Der GrĂŒnfink Europas (Chloris Chloris). Es verdankt seinen Namen der Farbe seines olivgrĂŒnen Gefieders. Es ist ein gedrungener Vogel, etwa 16 cm groß und 25 bis 34 g schwer. Er kann bis zu 13 Jahre alt werden. Im Winter besucht er unsere Feeder. Mit seinem konischen und krĂ€ftigen Schnabel zerlegt er große Samen - besonders schĂ€tzt er die von Sonnenblumen und verachtet keine ErdnĂŒsse.

Alle farben

  • OlivgrĂŒner RĂŒcken.
  • Gelber Bauch an den Flanken grau unterlegt.
  • Graue FlĂŒgel mit hellem Gelb eingefasst.
  • Schwanz mit gelb gefĂŒttert.
  • Fester beiger Kegel.
  • Rosa Pfoten und Finger.

Sein Lebensraum

  • AnbauflĂ€chen, in der NĂ€he von LaubwĂ€ldern, Gehölzen, Buschwerk, großen Hecken, Obstplantagen.
  • Es ist auch hĂ€ufig in Parks und GĂ€rten in GroßstĂ€dten zu finden.

Seine Gewohnheiten

  • In WinternĂ€chten schlafen GewĂ€chshĂ€user in Gruppen, auch mit anderen Tierarten, um sich aufzuwĂ€rmen.
  • Es nistet alleine oder in kleinen Kolonien.
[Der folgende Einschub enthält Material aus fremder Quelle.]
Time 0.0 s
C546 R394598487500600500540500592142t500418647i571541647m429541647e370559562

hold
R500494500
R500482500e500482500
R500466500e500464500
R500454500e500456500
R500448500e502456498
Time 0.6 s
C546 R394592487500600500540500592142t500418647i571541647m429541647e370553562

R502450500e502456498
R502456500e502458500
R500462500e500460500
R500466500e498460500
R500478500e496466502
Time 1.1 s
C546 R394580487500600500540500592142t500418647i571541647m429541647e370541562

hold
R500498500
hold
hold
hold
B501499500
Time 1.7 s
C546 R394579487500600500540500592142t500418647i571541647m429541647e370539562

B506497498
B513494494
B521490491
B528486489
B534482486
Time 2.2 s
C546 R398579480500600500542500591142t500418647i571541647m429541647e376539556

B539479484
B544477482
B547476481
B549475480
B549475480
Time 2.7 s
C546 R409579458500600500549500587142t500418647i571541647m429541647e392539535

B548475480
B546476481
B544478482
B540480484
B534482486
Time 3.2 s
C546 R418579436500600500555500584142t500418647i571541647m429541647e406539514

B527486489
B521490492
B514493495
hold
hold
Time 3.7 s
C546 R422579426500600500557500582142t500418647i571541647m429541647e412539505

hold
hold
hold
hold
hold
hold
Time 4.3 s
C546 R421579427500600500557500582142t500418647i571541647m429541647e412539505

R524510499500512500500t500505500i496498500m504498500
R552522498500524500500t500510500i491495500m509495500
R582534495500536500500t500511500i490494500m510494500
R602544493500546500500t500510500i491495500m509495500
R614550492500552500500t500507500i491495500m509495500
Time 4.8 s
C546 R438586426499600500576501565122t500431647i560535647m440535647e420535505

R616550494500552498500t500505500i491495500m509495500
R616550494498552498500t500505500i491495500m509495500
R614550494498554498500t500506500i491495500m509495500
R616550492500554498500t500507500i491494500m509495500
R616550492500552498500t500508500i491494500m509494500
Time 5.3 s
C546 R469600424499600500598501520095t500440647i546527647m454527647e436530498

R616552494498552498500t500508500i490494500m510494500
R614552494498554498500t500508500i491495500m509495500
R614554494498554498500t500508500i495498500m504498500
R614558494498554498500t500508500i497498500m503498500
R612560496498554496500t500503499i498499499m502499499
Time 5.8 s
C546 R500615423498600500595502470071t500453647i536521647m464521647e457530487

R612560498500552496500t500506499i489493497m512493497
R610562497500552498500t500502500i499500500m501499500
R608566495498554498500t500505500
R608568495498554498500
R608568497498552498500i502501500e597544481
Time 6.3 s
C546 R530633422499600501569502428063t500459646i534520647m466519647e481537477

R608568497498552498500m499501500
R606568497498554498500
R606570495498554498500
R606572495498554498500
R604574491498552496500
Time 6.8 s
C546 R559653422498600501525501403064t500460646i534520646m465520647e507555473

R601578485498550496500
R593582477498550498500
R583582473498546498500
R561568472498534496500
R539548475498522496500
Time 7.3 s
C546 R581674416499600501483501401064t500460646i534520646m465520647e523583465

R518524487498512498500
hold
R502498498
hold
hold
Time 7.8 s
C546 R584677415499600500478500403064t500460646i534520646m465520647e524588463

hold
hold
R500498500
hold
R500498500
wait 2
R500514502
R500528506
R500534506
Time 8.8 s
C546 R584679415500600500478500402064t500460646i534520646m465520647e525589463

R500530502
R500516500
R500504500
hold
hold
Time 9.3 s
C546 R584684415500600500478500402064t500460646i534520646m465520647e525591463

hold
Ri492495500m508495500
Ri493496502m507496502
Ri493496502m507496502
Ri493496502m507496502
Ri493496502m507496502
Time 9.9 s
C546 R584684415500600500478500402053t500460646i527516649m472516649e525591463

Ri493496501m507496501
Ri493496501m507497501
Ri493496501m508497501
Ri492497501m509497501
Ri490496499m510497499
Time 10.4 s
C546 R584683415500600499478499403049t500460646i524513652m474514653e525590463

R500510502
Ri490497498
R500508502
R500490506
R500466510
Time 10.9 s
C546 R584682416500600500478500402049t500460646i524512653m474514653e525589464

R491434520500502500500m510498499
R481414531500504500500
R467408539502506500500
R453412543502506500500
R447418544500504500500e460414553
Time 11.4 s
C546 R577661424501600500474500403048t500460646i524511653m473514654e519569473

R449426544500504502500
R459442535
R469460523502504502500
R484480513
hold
In diesem Fall verteidigen die Paare heftig den Bereich um ihr Nest.
  • Es ernĂ€hrt sich von Beeren, Knospen und Samen vieler Wildpflanzen. Er mag Bergbeeren, Ahorn, Linden, Hainbuchen und WildrosenfrĂŒchte.
  • WĂ€hrend der Brutzeit fĂ€ngt er Raupen und BlattlĂ€use, um seine Jungen zu fĂŒttern.
  • Im Winter kennen sie die Feeder. Sein krĂ€ftiger Schnabel erlaubt es, große Samen zu zerlegen. Er mag Sonnenblumen besonders und verachtet ErdnĂŒsse nicht.

Sein Gesang

  • Sein Lied besteht aus zwitschernden Zwitschern und Vokalisationen.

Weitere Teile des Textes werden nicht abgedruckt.